On July 21, 2015 the peer-reviewed journal Environmental Health Perspectives published a study on the effects of prenatal exposure to bisphenol A (BPA, CAS 80-05-7) and phthalates on fetal growth. Maribel Casas and colleagues, from different research institutes and universities in Spain, tested the urine of 488 mothers during the first and third trimester of pregnancy for BPA and eight phthalate metabolites. The researchers also recorded the fetal parameters femur length, head circumference, abdominal circumference, biparietal diameter, and estimated fetal weight from ultrasound examinations conducted at 12, 20 and 34 weeks of pregnancy. After delivery, birth weight, birth length, head circumference, as well as placenta weight were measured. The researchers did not find a correlation between exposure to BPA or metabolites of diethylhexyl phthalate (DEHP, CAS 117-81-7) during pregnancy and fetal growth parameters.

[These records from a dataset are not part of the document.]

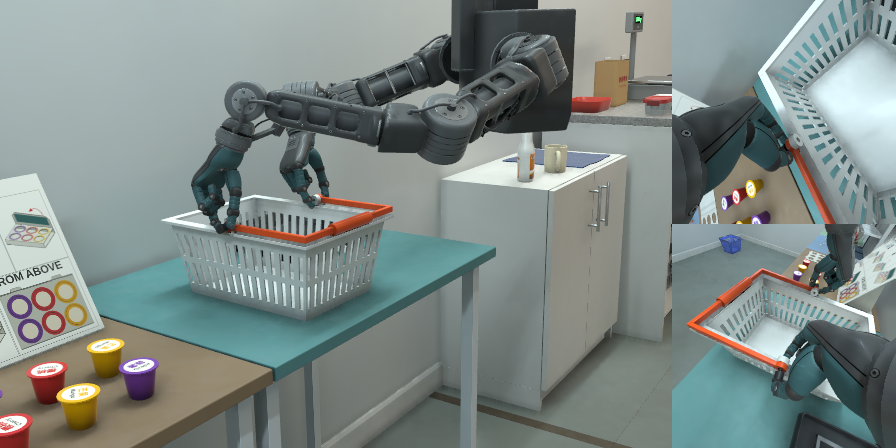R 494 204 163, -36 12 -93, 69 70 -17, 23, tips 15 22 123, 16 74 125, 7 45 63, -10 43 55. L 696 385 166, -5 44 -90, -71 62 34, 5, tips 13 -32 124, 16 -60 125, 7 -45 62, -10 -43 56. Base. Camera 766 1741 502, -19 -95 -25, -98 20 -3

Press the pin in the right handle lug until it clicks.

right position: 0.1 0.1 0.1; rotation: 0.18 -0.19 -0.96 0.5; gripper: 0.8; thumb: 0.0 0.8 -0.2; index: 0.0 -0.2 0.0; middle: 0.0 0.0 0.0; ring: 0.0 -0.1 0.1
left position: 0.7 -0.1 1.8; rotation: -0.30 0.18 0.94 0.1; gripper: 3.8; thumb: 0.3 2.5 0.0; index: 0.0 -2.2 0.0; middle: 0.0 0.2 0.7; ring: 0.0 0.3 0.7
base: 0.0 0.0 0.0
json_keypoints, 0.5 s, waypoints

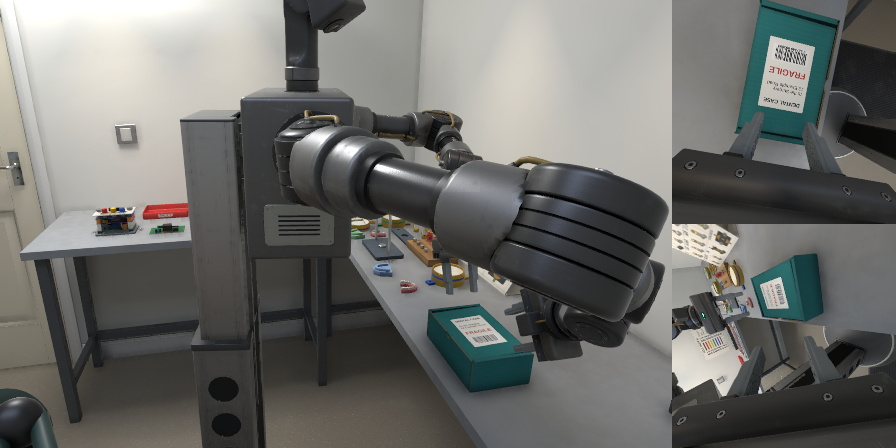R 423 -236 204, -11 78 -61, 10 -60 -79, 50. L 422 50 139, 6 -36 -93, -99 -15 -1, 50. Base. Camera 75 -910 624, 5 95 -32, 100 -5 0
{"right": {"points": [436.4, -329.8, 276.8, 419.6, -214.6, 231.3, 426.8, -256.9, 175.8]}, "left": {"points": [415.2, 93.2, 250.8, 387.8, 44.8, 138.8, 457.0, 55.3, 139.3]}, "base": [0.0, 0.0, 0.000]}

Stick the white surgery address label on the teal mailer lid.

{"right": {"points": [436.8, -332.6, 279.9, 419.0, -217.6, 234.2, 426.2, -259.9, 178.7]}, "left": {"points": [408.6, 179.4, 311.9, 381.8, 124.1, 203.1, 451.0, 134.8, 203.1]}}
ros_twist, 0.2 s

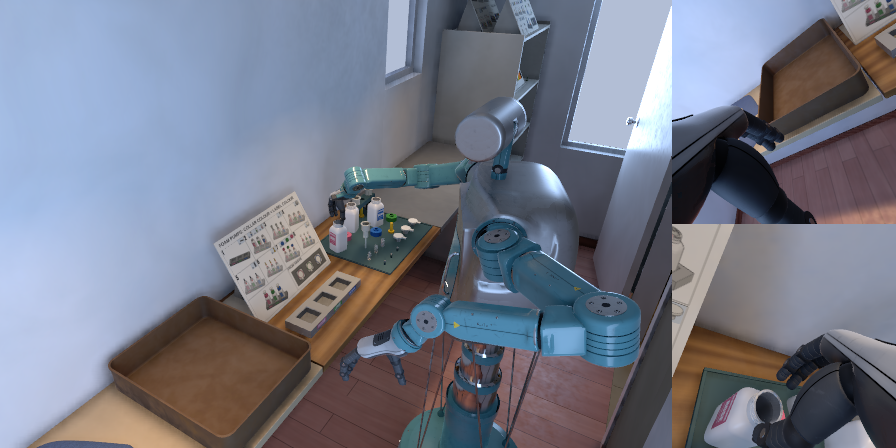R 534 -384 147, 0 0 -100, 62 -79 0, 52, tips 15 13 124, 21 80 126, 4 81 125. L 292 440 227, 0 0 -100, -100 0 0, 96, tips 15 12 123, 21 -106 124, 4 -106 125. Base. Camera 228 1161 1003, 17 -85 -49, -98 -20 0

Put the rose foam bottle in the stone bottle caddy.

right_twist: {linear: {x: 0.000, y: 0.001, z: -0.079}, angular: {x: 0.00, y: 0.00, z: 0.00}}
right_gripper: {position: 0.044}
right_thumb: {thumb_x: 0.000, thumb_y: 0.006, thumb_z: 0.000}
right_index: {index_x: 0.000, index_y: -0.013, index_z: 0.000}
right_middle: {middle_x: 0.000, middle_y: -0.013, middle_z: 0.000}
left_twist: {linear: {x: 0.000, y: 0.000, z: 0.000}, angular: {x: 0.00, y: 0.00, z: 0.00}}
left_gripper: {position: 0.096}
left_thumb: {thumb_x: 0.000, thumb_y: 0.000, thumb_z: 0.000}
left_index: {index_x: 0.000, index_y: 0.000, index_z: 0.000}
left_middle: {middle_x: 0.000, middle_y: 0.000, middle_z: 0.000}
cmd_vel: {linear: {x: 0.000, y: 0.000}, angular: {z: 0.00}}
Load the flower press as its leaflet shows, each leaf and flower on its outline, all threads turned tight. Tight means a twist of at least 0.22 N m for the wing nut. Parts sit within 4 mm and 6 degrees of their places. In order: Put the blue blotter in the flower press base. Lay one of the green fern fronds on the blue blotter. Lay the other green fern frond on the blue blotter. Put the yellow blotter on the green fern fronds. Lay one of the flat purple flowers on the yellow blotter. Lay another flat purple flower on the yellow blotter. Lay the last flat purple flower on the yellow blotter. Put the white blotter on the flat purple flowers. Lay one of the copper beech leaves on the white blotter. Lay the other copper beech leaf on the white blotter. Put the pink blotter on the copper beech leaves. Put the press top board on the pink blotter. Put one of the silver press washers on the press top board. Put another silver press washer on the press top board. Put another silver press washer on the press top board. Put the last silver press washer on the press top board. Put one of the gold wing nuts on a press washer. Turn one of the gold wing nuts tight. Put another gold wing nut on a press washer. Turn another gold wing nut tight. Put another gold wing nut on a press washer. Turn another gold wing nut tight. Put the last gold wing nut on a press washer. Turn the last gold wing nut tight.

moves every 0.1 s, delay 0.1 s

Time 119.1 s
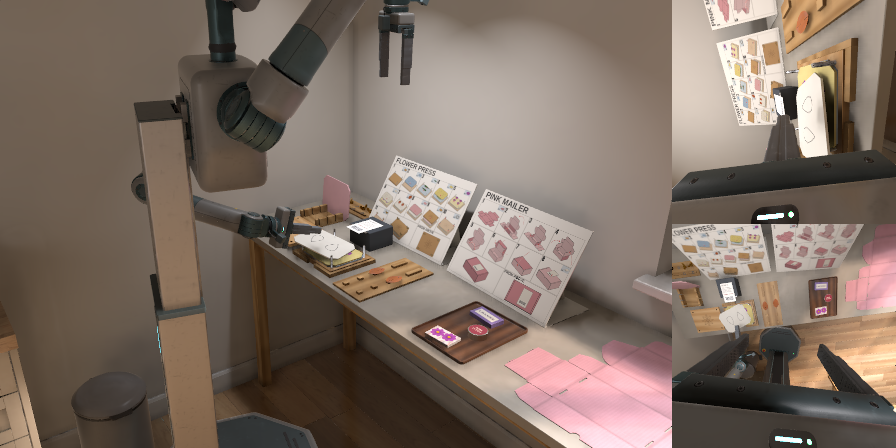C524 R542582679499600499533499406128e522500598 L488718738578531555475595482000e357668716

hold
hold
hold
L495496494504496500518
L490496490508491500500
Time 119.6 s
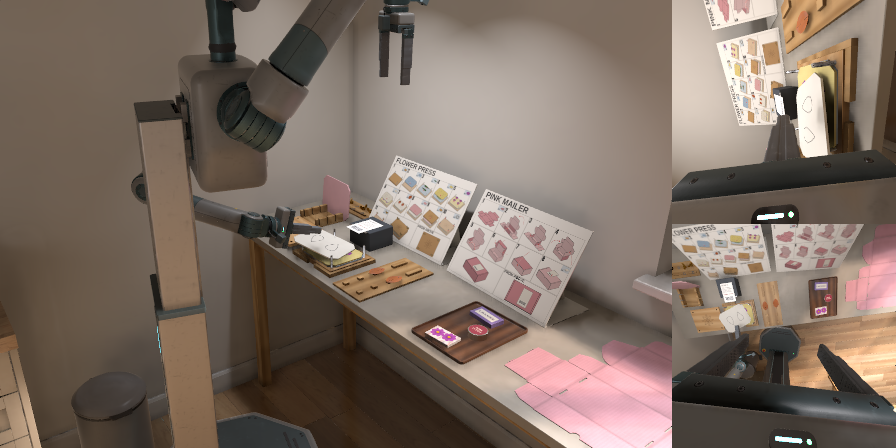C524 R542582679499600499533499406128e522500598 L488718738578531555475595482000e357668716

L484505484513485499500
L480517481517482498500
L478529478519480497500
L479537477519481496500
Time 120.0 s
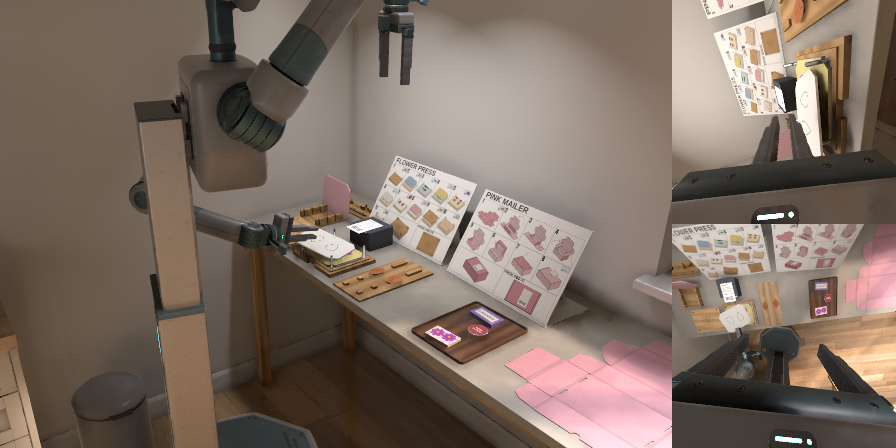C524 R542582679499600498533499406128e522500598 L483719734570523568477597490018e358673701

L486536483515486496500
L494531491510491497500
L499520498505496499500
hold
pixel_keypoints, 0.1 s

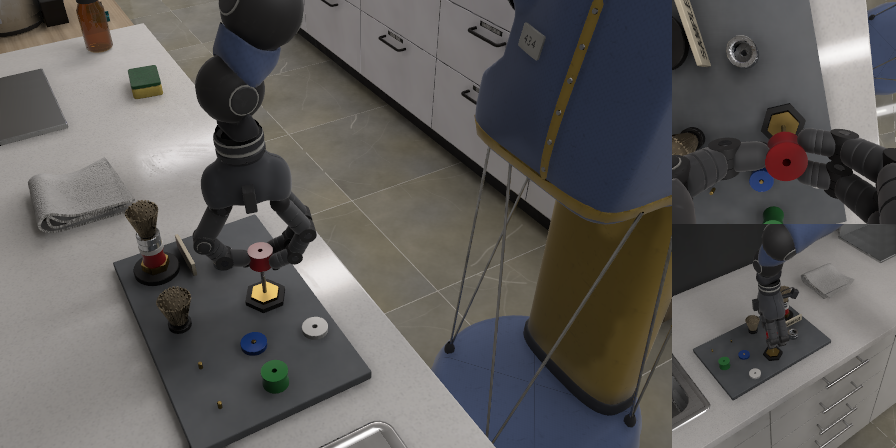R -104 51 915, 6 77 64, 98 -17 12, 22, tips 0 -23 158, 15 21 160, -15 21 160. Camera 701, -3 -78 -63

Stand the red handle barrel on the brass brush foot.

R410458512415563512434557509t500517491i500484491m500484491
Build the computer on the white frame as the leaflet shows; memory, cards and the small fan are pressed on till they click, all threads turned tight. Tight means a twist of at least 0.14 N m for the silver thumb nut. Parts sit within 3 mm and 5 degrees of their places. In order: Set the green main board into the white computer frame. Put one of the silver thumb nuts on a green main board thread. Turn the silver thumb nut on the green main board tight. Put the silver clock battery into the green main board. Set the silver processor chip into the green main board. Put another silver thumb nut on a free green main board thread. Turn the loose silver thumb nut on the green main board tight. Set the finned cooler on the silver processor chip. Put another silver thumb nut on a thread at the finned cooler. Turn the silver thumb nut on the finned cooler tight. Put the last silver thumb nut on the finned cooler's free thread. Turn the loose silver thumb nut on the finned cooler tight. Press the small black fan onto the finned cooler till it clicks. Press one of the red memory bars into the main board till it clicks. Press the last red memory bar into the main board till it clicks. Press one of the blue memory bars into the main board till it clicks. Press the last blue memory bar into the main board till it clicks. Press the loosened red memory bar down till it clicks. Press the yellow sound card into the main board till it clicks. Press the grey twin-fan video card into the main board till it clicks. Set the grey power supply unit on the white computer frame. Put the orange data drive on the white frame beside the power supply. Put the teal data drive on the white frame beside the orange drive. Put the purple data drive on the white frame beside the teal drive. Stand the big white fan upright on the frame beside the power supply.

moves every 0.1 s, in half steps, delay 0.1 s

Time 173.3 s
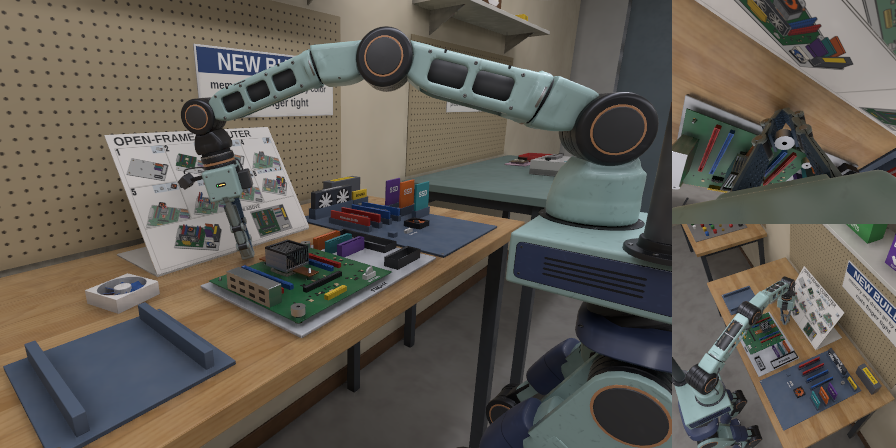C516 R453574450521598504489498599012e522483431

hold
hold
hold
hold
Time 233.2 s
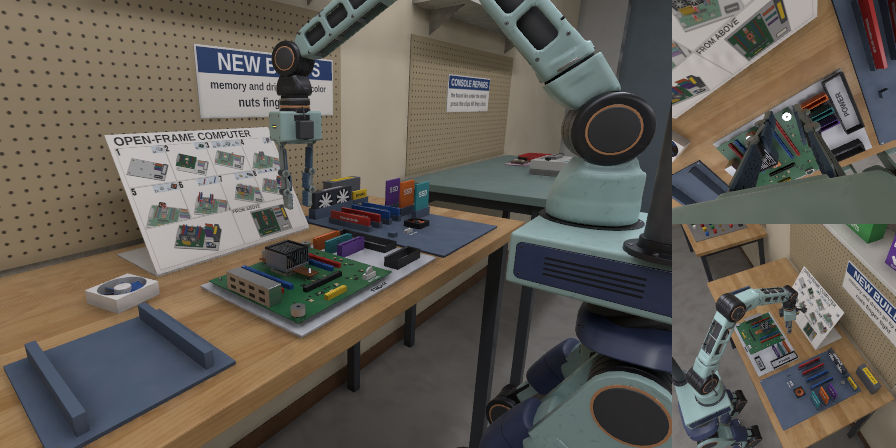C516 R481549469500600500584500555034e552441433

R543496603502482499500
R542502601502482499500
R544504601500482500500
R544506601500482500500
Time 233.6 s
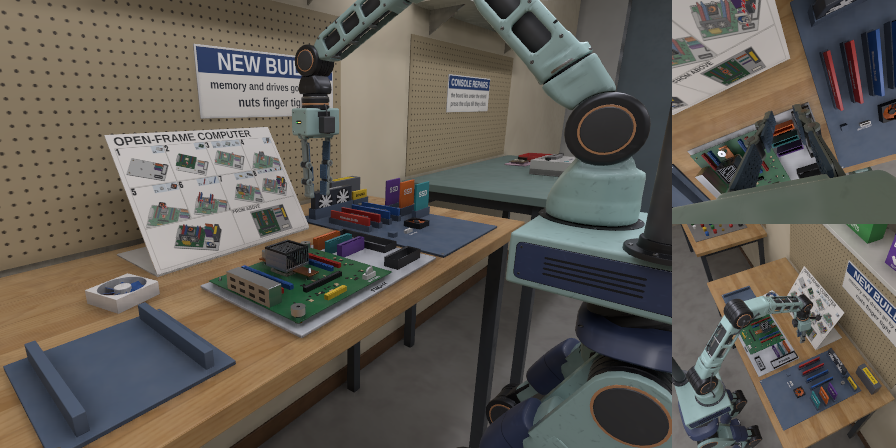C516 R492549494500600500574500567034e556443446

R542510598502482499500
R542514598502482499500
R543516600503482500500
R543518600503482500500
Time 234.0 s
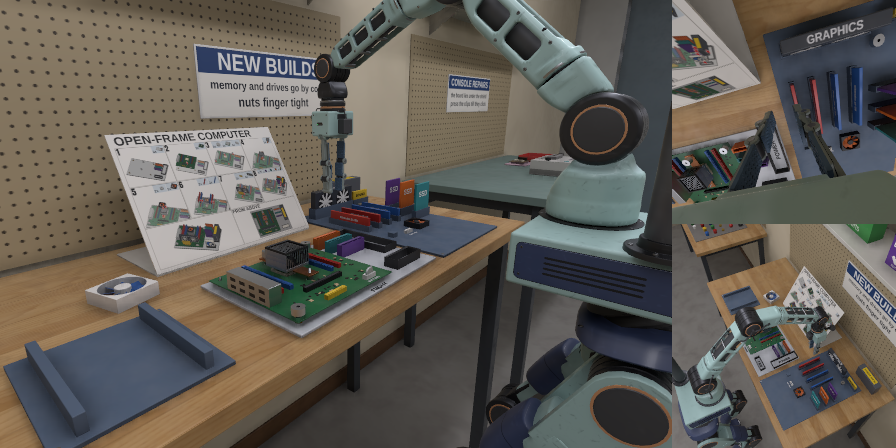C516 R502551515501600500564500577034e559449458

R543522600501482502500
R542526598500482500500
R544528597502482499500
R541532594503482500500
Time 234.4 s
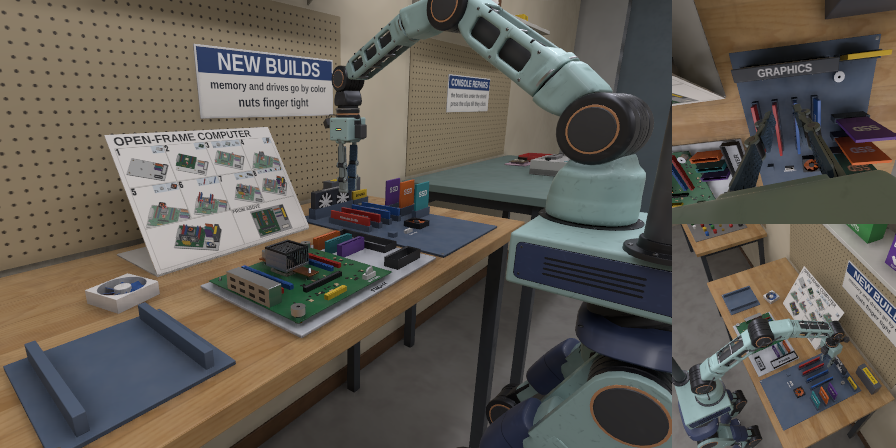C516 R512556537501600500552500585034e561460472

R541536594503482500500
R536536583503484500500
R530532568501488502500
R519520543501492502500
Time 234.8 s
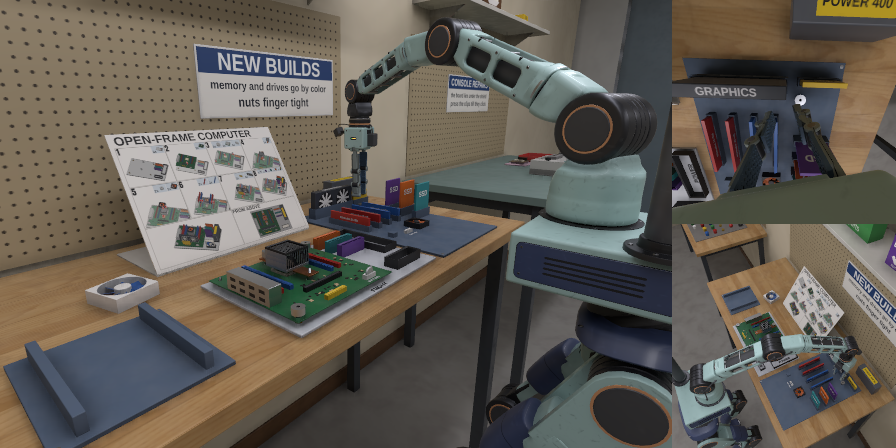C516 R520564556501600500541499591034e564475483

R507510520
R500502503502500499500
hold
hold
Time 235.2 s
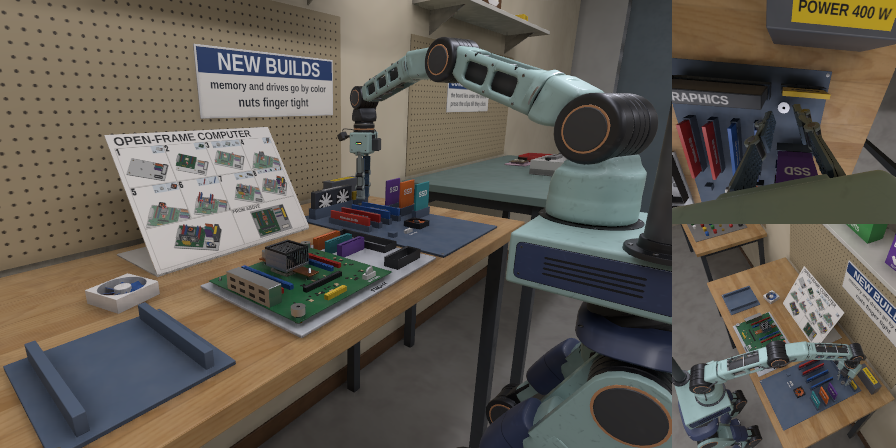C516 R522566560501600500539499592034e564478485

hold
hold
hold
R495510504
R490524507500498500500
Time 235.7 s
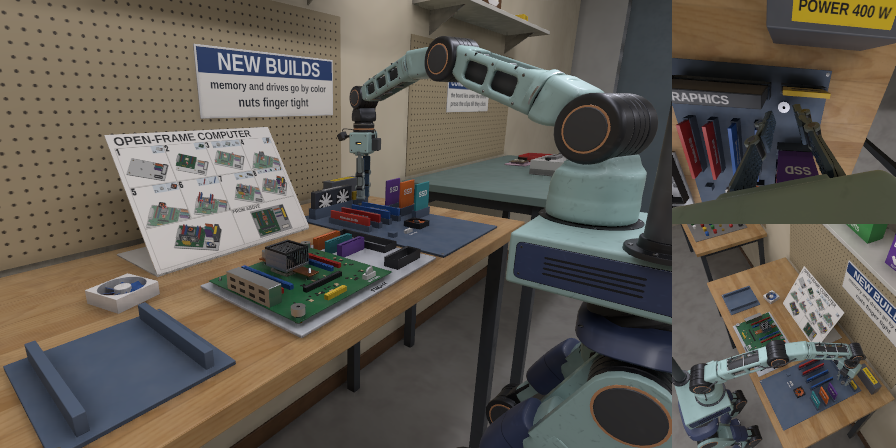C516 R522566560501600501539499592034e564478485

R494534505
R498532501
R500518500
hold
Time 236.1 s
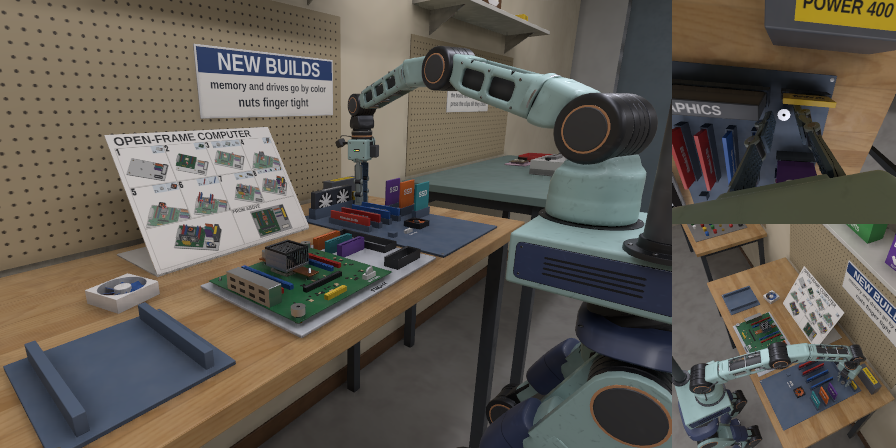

Prenatal exposure to monobenzyl phthalate (MBzP, CAS 2528-16-7) was positively correlated with femur length at 20-34 weeks of pregnancy. MBzP was also positively correlated with birth weight among boys, but not among girls. Exposure to mono-n-butyl phthalate (MnBP, CAS 131-70-4) was negatively correlated with head circumference at 12-20 weeks of pregnancy. The researchers conclude that their results provide little evidence of associations of BPA and phthalate exposure with fetal growth. The correlations found for phthalate metabolites MBzP and MnBP require confirmation, the researchers state.

Reference

Casas, M. et al. (2015). “Exposure to bisphenol A and phthalates during pregnancy and ultrasound measures of fetal growth in the INMA-Sabadell cohort.Environmental Health Perspectives (advance publication July 21, 2015).